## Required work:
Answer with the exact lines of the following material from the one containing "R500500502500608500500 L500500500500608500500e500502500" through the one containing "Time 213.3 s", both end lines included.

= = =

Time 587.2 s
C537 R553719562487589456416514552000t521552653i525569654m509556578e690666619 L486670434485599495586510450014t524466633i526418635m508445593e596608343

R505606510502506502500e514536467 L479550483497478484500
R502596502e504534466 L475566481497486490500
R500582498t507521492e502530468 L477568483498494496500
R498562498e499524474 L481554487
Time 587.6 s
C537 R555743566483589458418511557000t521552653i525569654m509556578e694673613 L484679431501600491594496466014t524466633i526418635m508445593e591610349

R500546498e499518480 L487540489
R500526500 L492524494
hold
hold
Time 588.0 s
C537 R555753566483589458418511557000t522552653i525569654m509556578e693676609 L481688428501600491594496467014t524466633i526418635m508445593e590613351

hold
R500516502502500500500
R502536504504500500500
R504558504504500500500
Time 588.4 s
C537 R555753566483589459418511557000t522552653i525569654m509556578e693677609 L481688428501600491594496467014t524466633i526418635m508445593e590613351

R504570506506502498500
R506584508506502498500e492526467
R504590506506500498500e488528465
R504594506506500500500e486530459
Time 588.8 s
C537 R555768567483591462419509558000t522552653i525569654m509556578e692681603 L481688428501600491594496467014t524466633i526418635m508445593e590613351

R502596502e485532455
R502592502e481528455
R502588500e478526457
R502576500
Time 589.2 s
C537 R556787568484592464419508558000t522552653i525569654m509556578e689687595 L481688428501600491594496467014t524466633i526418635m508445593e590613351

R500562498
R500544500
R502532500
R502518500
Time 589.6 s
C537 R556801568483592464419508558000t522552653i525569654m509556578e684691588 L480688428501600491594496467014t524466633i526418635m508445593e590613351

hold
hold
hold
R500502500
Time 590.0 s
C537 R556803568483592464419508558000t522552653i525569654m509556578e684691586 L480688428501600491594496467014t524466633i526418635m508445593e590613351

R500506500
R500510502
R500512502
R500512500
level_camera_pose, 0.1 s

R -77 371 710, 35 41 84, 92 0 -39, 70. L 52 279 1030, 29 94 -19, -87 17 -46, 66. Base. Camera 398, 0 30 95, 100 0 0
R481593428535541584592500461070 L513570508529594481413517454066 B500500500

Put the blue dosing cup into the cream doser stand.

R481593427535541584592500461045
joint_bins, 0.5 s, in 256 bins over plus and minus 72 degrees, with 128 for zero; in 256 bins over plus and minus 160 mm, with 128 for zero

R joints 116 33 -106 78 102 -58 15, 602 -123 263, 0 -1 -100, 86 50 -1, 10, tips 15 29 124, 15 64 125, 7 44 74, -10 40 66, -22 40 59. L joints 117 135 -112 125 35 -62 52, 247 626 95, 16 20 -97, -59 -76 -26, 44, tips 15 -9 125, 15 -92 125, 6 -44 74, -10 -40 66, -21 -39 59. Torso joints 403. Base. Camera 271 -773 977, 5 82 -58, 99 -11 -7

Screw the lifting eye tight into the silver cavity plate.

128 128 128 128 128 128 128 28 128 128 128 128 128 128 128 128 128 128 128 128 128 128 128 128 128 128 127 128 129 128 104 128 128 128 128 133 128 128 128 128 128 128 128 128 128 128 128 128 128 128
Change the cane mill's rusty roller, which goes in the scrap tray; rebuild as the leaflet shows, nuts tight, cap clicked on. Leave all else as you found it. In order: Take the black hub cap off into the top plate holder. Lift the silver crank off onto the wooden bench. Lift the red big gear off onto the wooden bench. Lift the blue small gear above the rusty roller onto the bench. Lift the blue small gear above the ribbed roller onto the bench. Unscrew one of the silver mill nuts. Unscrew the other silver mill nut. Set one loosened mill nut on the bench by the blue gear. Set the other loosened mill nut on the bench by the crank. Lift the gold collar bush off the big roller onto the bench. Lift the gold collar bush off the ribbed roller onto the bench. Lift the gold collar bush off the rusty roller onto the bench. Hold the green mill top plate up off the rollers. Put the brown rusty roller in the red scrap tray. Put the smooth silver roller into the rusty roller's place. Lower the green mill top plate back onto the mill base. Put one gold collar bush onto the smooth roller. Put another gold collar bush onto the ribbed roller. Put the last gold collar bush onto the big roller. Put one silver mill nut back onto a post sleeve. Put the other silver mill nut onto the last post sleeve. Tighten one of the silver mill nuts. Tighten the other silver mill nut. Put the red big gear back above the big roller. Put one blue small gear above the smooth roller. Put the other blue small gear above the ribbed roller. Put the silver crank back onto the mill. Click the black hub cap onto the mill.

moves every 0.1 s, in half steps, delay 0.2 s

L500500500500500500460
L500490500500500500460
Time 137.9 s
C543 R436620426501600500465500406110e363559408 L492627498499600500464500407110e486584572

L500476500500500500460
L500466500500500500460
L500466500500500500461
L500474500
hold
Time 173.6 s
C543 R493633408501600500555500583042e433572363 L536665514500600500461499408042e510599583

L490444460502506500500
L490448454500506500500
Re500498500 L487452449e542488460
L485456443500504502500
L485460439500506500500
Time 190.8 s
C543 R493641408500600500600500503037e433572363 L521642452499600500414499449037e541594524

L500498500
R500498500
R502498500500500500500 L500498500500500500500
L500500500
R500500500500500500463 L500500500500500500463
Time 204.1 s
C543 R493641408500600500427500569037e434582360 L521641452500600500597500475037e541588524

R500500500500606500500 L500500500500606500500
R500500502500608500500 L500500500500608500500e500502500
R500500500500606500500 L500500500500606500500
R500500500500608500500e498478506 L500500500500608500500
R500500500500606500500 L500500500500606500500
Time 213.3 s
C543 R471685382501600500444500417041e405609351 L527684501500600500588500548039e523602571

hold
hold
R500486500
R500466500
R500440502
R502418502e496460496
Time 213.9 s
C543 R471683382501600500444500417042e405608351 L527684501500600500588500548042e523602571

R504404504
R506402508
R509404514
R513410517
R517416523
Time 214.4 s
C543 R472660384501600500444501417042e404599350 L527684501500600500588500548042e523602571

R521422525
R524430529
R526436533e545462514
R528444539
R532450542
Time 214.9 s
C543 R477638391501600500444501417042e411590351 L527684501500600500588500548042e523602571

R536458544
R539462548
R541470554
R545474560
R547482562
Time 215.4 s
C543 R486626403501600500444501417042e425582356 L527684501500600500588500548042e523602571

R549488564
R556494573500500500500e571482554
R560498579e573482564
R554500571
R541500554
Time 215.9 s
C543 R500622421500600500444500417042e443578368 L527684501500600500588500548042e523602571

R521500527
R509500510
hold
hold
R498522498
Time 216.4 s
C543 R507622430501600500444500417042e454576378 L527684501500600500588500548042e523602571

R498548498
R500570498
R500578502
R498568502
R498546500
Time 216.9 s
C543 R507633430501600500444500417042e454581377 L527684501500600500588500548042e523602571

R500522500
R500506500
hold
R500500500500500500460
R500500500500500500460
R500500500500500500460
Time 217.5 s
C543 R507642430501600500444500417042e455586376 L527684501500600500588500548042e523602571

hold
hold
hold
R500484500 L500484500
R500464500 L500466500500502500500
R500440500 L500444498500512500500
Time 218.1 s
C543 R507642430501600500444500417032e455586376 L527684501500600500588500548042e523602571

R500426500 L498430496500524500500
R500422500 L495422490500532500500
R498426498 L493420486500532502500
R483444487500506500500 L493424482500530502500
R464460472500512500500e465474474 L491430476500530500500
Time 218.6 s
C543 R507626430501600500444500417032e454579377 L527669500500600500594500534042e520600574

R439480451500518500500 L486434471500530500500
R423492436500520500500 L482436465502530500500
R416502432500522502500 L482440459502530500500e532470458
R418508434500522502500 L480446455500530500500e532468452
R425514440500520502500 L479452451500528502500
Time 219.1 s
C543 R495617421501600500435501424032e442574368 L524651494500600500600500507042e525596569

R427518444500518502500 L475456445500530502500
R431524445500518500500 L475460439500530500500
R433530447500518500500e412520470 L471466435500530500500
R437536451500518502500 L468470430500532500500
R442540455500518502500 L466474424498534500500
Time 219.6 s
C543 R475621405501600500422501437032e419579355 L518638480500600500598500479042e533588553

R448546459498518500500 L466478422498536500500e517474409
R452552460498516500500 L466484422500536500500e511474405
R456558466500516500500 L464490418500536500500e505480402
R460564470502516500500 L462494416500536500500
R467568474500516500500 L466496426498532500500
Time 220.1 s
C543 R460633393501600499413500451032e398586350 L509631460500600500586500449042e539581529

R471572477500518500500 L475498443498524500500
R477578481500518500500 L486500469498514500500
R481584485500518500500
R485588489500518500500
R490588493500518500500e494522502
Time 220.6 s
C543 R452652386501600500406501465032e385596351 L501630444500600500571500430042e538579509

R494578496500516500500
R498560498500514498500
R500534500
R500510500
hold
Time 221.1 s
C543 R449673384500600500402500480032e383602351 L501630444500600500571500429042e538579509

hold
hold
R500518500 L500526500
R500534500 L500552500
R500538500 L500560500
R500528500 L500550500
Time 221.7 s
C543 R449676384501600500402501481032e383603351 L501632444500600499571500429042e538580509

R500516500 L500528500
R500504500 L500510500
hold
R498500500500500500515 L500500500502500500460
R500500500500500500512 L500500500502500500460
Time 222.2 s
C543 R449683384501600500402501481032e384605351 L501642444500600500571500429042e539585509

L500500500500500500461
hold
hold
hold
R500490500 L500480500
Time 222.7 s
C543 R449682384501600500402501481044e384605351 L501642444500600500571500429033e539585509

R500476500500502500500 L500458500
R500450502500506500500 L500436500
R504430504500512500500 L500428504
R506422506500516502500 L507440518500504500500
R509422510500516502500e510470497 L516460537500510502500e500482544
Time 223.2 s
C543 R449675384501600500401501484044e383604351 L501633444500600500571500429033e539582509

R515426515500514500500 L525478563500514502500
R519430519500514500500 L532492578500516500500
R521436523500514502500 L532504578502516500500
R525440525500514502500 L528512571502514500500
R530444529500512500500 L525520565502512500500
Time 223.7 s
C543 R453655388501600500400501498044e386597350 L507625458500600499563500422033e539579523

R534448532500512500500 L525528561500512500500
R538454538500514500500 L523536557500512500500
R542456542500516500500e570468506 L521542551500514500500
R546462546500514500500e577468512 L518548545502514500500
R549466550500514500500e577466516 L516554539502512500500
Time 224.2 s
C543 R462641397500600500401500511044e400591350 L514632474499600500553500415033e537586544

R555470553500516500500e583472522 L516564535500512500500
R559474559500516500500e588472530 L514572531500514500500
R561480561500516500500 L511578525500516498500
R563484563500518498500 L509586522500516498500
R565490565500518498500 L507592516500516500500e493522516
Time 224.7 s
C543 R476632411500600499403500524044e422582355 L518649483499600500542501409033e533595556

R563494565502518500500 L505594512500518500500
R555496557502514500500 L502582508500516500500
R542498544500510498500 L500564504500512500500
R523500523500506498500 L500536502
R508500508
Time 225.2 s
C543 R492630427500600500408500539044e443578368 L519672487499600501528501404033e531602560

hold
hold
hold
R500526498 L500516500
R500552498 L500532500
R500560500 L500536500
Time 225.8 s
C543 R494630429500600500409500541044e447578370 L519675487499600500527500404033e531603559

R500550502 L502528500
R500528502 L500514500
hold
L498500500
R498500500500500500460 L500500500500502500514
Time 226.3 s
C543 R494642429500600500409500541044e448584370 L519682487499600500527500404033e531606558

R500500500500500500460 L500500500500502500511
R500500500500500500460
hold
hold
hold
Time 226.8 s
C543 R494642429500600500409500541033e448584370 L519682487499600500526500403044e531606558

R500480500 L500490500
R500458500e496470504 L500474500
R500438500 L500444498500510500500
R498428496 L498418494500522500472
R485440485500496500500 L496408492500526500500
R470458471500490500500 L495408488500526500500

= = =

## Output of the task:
R500500502500608500500 L500500500500608500500e500502500
R500500500500606500500 L500500500500606500500
R500500500500608500500e498478506 L500500500500608500500
R500500500500606500500 L500500500500606500500
Time 213.3 s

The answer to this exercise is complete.